Doubt in circuit

Discussion in 'General Electronics Chat' started by dennis.roshan, Aug 3, 2011.

  1. dennis.roshan

    Thread Starter New Member

    Aug 3, 2011
    bq 2002 IC and party analyzed circuit

    BQ2002 IC decides wheather charging current flows from the DC source to the battery or not.

    pin 4 is GND and pin 6 is Vcc. for the ic to work pin 6 is given to 6V and pin 4 to GND

    Input pins
    Vbat(pin 3) is monitored if this voltgae exceeds 2V then bq2002 stops the charging current. (i.e. max voltage in battery per cell. )
    Vtemp(pin 5) : the battery temp is measured via thermistor. this has a negative temp cofficient, so if temperature increases voltage decreases. if this voltage drops below 1.5v(excessive heating of battery has occurred) then bq2002 stops the charging current.
    INH (pin7): this is an input pin, if this goes high then charging is stopped. if this is low then charging is continued. (bassically works like an intterupt).

    if the charging is stopped by meeting any of the parameters then powers has to be restarted for the charging to continue.

    Output pins
    if BQ2002 decides to allow the charging current then the output pin8 CC goes to high impedance state(5.9V).
    if BQ2002 decides to not allow the charging current then the output pin8 CC goes low (0V)
    Ignore LED pin
    TM decides the charging rate (C) in our case TM is connected to Vcc/2 to achieve C/4 charging current.
    In the C/4 charge rate, if the charge time exceeds 320 min or 5hrs and 20 min bq2002 terminates the charging current.
    in our case as seen in the schematic TM (pin1) is attached in between 24Kohm resistance between 6v and GND. so if the charging time exceeds 5hr and 20min the charging current is stopped.
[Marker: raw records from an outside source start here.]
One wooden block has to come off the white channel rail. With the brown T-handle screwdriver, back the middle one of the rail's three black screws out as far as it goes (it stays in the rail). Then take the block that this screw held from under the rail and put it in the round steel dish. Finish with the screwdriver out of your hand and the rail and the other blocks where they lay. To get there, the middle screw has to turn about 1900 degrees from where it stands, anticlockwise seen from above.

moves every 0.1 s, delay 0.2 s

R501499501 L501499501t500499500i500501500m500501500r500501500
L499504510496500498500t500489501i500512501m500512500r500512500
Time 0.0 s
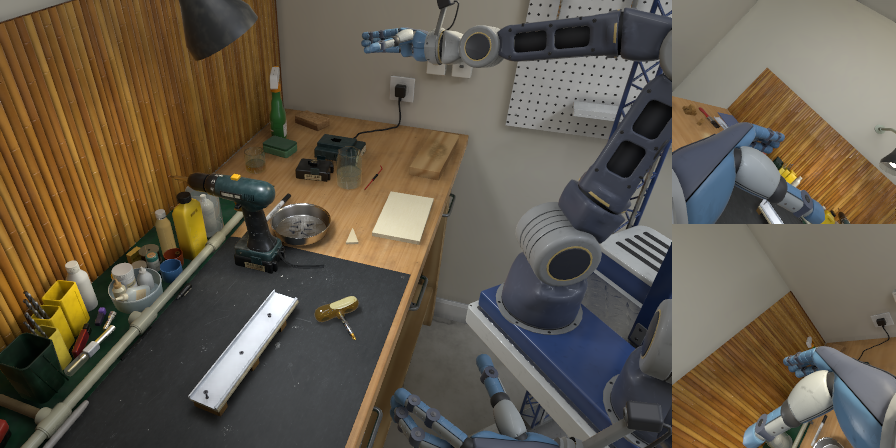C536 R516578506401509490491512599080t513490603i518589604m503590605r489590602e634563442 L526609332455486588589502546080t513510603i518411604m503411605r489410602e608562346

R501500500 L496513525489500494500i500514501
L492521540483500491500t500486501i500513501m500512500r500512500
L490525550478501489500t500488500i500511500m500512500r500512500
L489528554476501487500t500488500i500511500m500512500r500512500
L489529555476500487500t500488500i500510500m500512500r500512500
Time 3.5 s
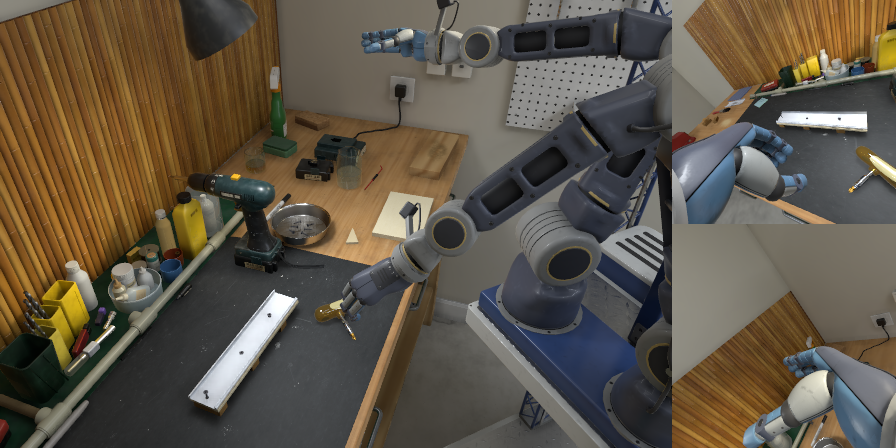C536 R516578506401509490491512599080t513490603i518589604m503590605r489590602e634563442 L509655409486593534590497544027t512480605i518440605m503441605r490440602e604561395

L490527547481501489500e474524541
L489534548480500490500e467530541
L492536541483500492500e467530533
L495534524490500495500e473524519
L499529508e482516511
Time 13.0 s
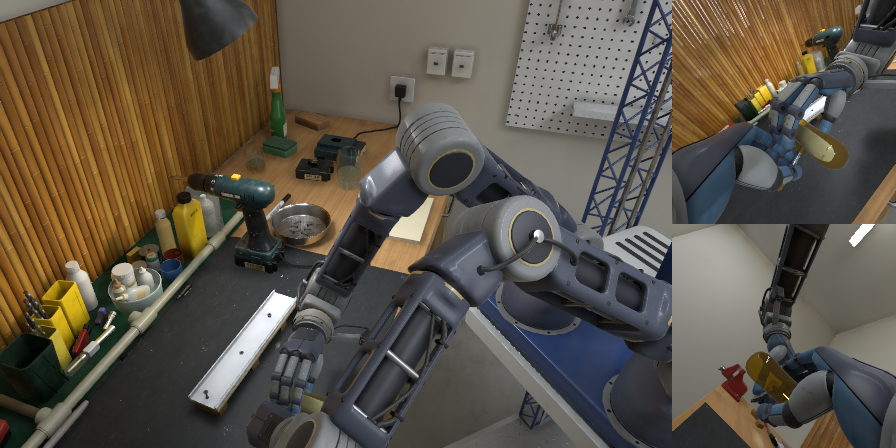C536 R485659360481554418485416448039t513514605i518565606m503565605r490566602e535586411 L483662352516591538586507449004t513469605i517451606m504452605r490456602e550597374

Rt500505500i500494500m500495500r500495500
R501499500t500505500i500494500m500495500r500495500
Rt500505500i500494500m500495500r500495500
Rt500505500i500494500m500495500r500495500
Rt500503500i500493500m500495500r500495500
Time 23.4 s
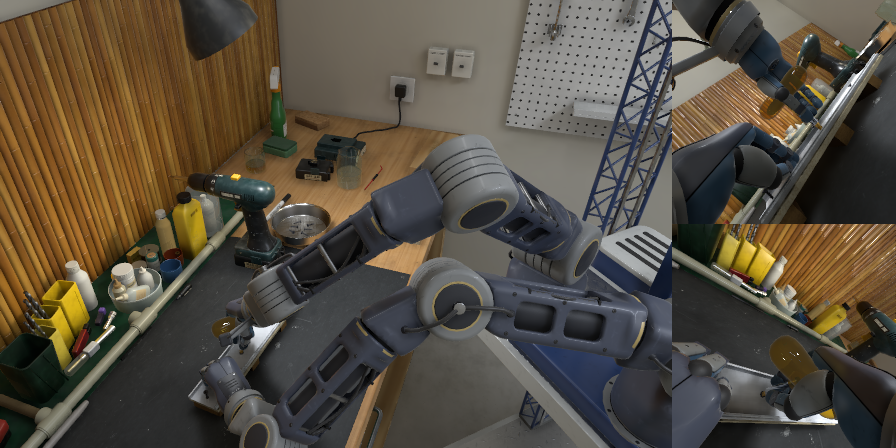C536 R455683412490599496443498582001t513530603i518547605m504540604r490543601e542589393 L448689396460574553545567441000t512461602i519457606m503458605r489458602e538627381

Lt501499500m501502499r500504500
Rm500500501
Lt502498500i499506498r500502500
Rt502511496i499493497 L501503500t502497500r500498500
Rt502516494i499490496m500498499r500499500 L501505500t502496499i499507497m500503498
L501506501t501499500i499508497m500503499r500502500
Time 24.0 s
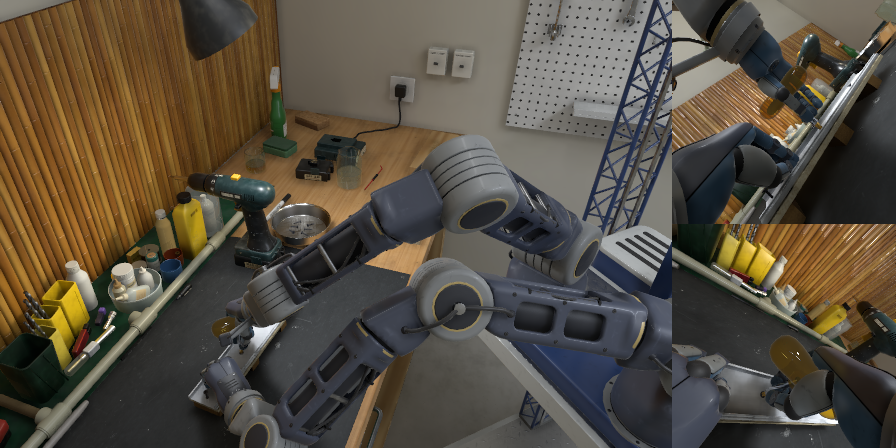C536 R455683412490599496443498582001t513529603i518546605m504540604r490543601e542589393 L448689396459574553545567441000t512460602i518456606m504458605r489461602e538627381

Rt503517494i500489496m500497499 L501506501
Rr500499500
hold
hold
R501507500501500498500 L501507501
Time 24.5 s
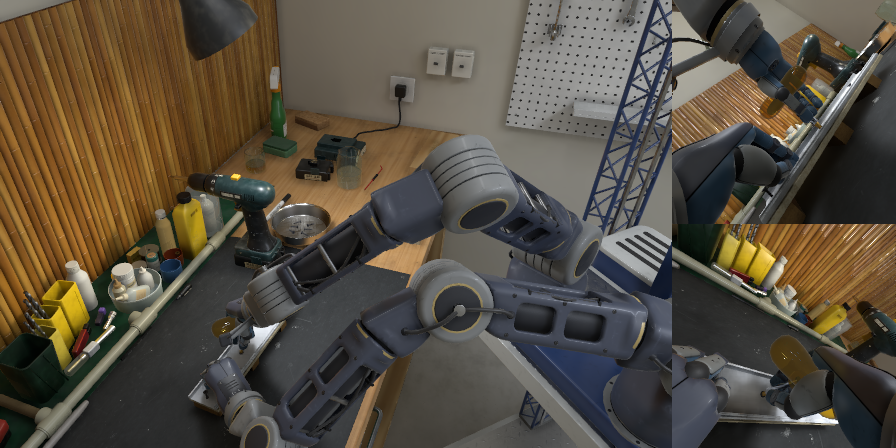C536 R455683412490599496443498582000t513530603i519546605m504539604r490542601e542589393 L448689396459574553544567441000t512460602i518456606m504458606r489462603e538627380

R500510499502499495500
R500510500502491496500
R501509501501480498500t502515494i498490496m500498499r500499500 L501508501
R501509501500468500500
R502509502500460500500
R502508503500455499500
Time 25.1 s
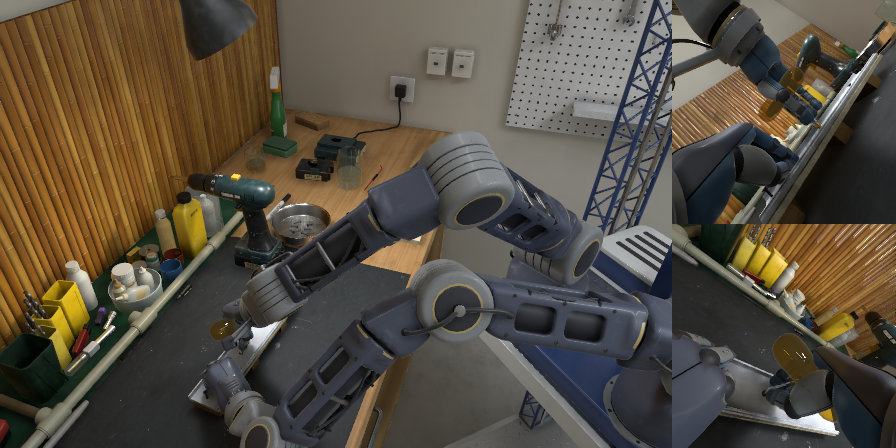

    U14B is a comparator circuit. battery temp voltage is connected to pin 5(+ve terminal) if U14B, 2V is given to -ve terminal. this generates a low on pin 7 of U14B which is connected to INH pin. If a non rechargable is connected here then INH will go high, else it will be low.

    D11,R73, R74, R75 is used to generate 5.5V which is given to pin 3 of U14A.
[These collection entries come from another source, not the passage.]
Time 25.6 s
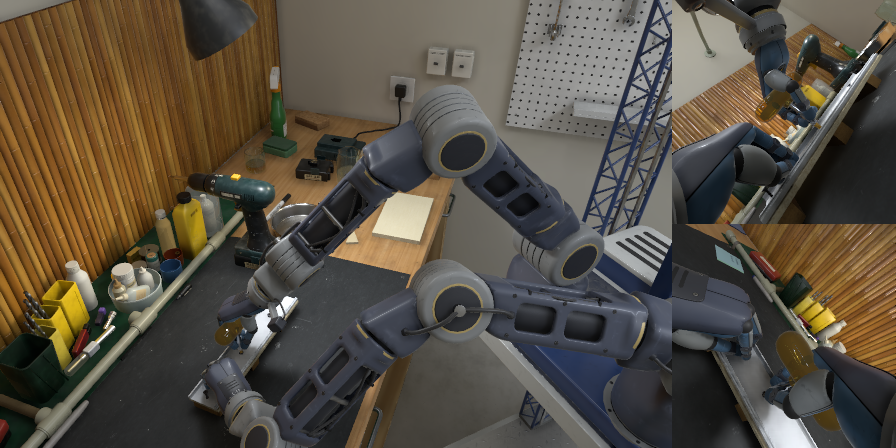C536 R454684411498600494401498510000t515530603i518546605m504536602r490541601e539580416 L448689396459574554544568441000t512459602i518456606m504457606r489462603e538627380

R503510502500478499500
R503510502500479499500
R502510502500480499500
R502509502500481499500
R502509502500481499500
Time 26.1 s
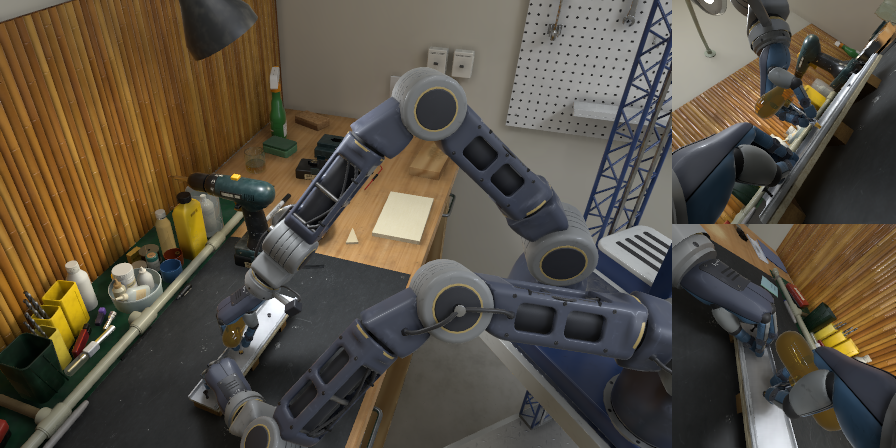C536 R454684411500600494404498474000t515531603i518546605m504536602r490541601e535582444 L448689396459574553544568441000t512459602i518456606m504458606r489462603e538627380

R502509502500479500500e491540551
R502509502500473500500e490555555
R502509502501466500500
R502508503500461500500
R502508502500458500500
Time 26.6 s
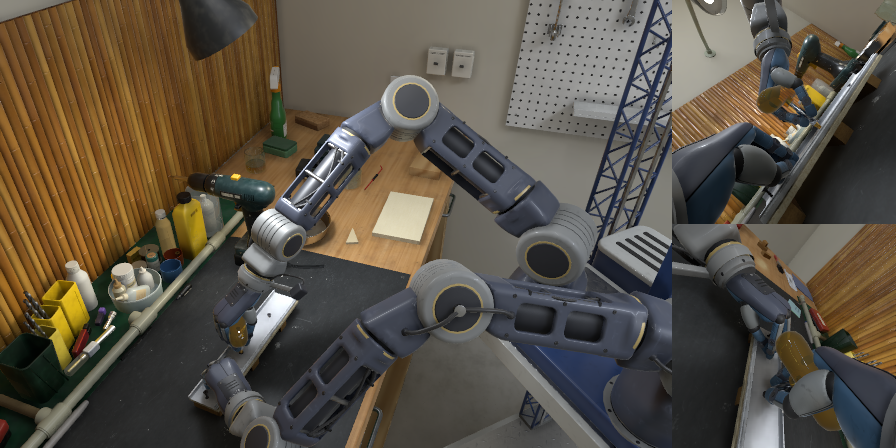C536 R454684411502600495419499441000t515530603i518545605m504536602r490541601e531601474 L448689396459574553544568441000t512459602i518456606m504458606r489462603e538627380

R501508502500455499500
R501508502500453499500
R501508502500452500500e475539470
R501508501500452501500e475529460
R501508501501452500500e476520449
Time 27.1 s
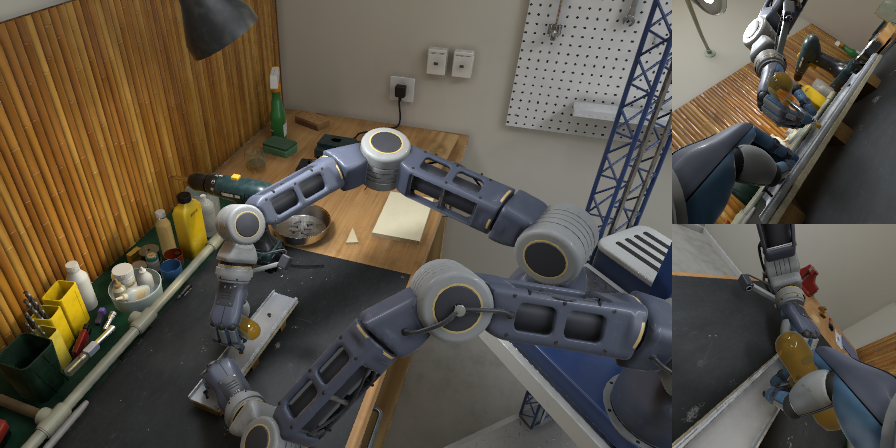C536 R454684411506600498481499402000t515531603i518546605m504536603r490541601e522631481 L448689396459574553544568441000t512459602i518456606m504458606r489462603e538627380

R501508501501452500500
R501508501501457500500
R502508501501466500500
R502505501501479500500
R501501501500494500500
    we know that CC (Pin 8) - if high impedance(5.9V) to allow charging current - if low stop charging current.

    U14A is a comparator. it compares cc(Pin8) with 5.5V. if CC is high impedance then the output on pin 1 of U14A goes low which turns on the pnp power transistor which allows the charging current flow from the dc source to the battery. if CC is low then the output on pin 1 of U14A goes high which makes the pnp power transistor off which stops the charging current flow from the dc source to the battery.
    U14A also works as an opamp as a current source. follow the link and compare with U14A circuit
    current = (+6V - Vref)/1ohm = .5A or 500 mA
    Vref = 5.5V which is labeled as 0.5V(pin 3 of U14A) which means Vref is 0.5V below the +6V

    this is the rought idea, the link below is the data sheet for BQ2002 it tells u what I summarized above

    I have attacthed pdf shematic & in the jpg file I have marked the part of the circuit to be analysed

    I have connected a ammeter(multimeter in current mode) to measure to current in the circuit
    Ammeter is connected between +6V & Vbat
    according to the design 500mA current shd flow thru and the ammeter shd read 500mA
    but this is not happening
    Can anyone please explain this?

  2. SgtWookie


    Jul 17, 2007
    Your 5.5v reference design is poor, as it's dependent upon the stability of the 6v source. The reference voltage will drift with the 6v supply.

    One of the big problems is R64 being 15k. Q3 might have a minimum hFE of 100, but the most current you'll get through the base is (6v-0.62)/15k - 358.7uA, which means ~35.8mA. Granted, it might be higher than that, but it won't likely be above 600 @ 25°C - and in an ideal world, that would be about 200mA.

    You have a bunch of voltage dividers for reference voltages, and they're all tied to 6v. Where that 6v is coming from is not clear; just that it's not in the schematic. Meanwhile, there are a number of other things being powered by the same 6v, and they are really noisy items like switching regulators.

    You don't have enough bypass capacitors in your circuit.

    You say that the current should be 500mA, but it is "not happening" - do you not get ANY current?

    Without looking at the circuit in too much detail because I've already found several problems, I think you need to take a hard look at it yourself, and give us some more data about where you have taken readings.

    Document the voltages on the schematic itself, and please use .PNG format, as it is compact and not "lossy" as .jpg files are.